Washington the freemason
The
ceremonies we have described are revealing in many ways. At both festivities a
representative of the Freemasonry was present to honor their illustrious
brethren. Not unusual, since the brotherhood played a substantial part in the
funding of the structure. But the Monument is also a great architectural salute
to the Masons themselves. It is a worthy tribute to the first president of the
United States who was also a brethren.
George Washington was the first, but not the last, president to be a Freemason.
Several past presidents of the United States have been Freemasons, from George
Washington to Ronald Reagan, as well as 9 signers of the Declaration of
Independence and 13 signers of the Constitution.27
In
addition, many other heroes of the American Revolution were also Masons; Paul
Revere and John Hancock are only two examples. Benjamin Franklin was also a
leader of the Freemasonry in Pennsylvania, and published the first Masonic book
in America in 1734.
*
To
fully understand the foundations of America's mythical process, a few words
about the origin of the elusive brotherhood are in order.
It
evolved from the stonemason guilds of England and Scotland. When the major
building projects -mostly churches and cathedrals of Europe- came to an end,
several stonemasons who did not practice their skills any longer stayed on in
the fraternal association and formed lodges, the name given to their basic unit.
The first lodges were founded in London, England, in the late XVIIIth century.
It is at that epoch that "architecture" acquired a more metaphorical sense. The
grandiose stone buildings began to symbolize human structures, reflecting an
ideal humanity built "to the glory of the Great Architect of the Universe.
More
legendary stories attribute the origin of Masonry to the Garden of Eden. While
other versions link its beginning to the building of the pyramids of Egypt, and
to Hiram Abif, King Salomon's Master Architect, the legendary builder of the
first temple of Jerusalem.
Currently, there are more than 6 million Freemasons in the world.28
Most of them live in the U.S. and Canada. As a nonsectarian and nonpolitical
association, the fraternity appeals to a wide cross section of the male
population. They believe in a Supreme Being and emphasize the fatherhood of God
and the brotherhood of man. Freemasons are said to admit in their rank men of
every nationality, religion, and political persuasion. In order to join, a new
member must be introduced by an existing brethren.
Most
of the operations and activities of the Society are shrouded by an aura of
mystery. Most of it results from the oath of secrecy they must make in regards
to the identity of its members.
The
early American brotherhood was able to survive an anti-Masonic wave following
the abduction and possible murder of Captain William Morgan in 1826. Morgan had
planned to publish an article about Masonic secret dealings. Evidence of his
murder was linked to the Masons. The public outcry against the organization
lasted 10 years and slowly boiled down afterward.

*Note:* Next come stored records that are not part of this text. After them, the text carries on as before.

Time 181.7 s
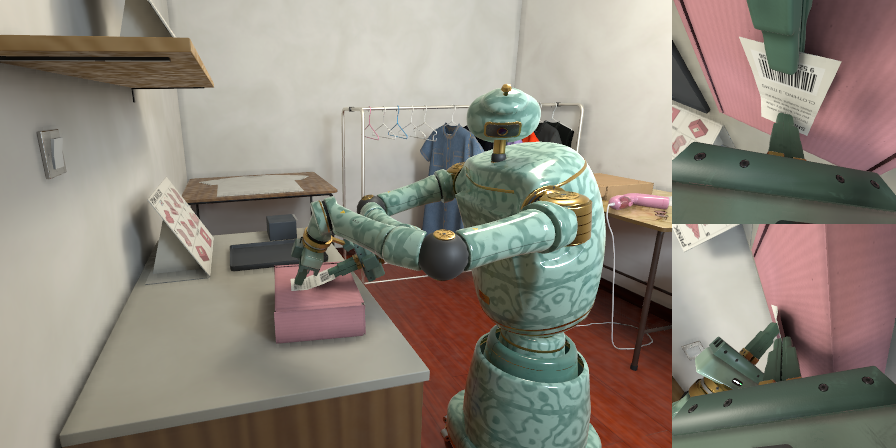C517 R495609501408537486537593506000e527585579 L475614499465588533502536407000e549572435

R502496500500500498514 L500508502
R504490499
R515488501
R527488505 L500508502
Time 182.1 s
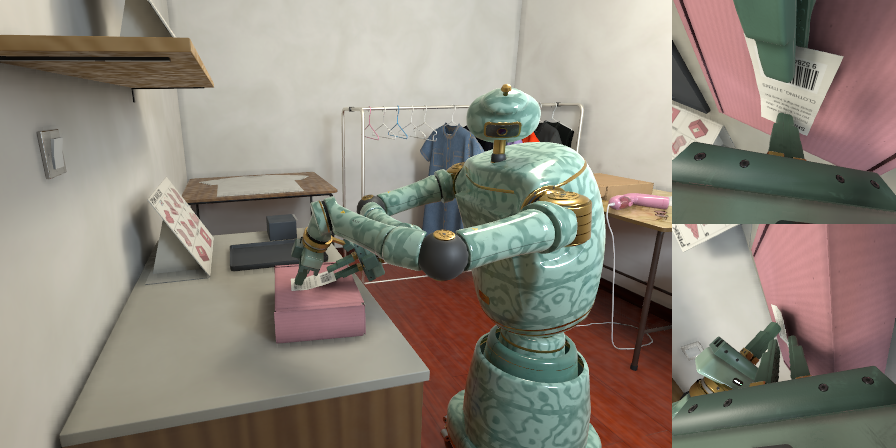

During World War II, the Masons were outlawed and dispersed by Stalin,
Mussolini, Hitler, and Franco. After the war, they soon regained their
popularity in non-communist countries, particularly, the United States.
Among its most popular members: Wolfgang Amadeus Mozart, Henry Ford, Charles A.
Lindbergh, Irving Berling, Gen. Douglas McArthur, John Wayne, J. Edgar Hoover,
Richard Nixon, and Ronald Reagan.
Because of its Anglo-Saxon origins, nineteenth century Masonry in the U.S. might
convey the idea that the order was predominantly male, white, Anglo-Saxon and
Protestant. But a closer look at a cross-section of its members reveals that a
more accurate description would be: a white, generally non-Catholic, male
organization. In San Francisco of last century, for instance, most of the Jewish
adult male population belonged to the brotherhood. Which prompted an anonymous
Jewish brethren to write, in 1865, in the San Francisco's Hebrew:
If there be any religious
system more closely connected with the institution [of Masonry] than others, it
is Judaism.29
Although the order claims to be open to all races and all religions, the
American lodges refused to initiate any "Negro" as a brethren and rejected the
legitimacy of any "Negro" Masonic lodges. In 1775, the Grand Lodge of England
instigated the first lodge of "Negroes" in Boston, which eventually assumed the
status of grand lodge and chartered other "Negro" Prince Hall lodges. Today,
relations between the white and the American of African descent lodges have
improved.
During the time the Monument was built, the organization was mostly a middle
class order that mirrored the mores and mentality of the epoch: piety, sobriety,
moral responsibility, thrift, and industry. In many respects, it exemplified the
Protestant ethic at its best.
The
raison d'ĂȘtre of the brotherhood was to promote charity, equality,
fraternity, morality, and faith in the Supreme Being. It supplied its members
with a sense of fraternity, prestige, and occasionally financial aid. It also
provided business connections and networking. On a national level, Masons
claimed among its members presidents, senators, and other dignitaries who
established the rules for accessibility in the political arena.
The
fraternity's activities however were not entirely reclusive and esoteric. The
order also participated in social events. A typical example here is the role
they played in the ceremonies at the inauguration of the Washington Monument.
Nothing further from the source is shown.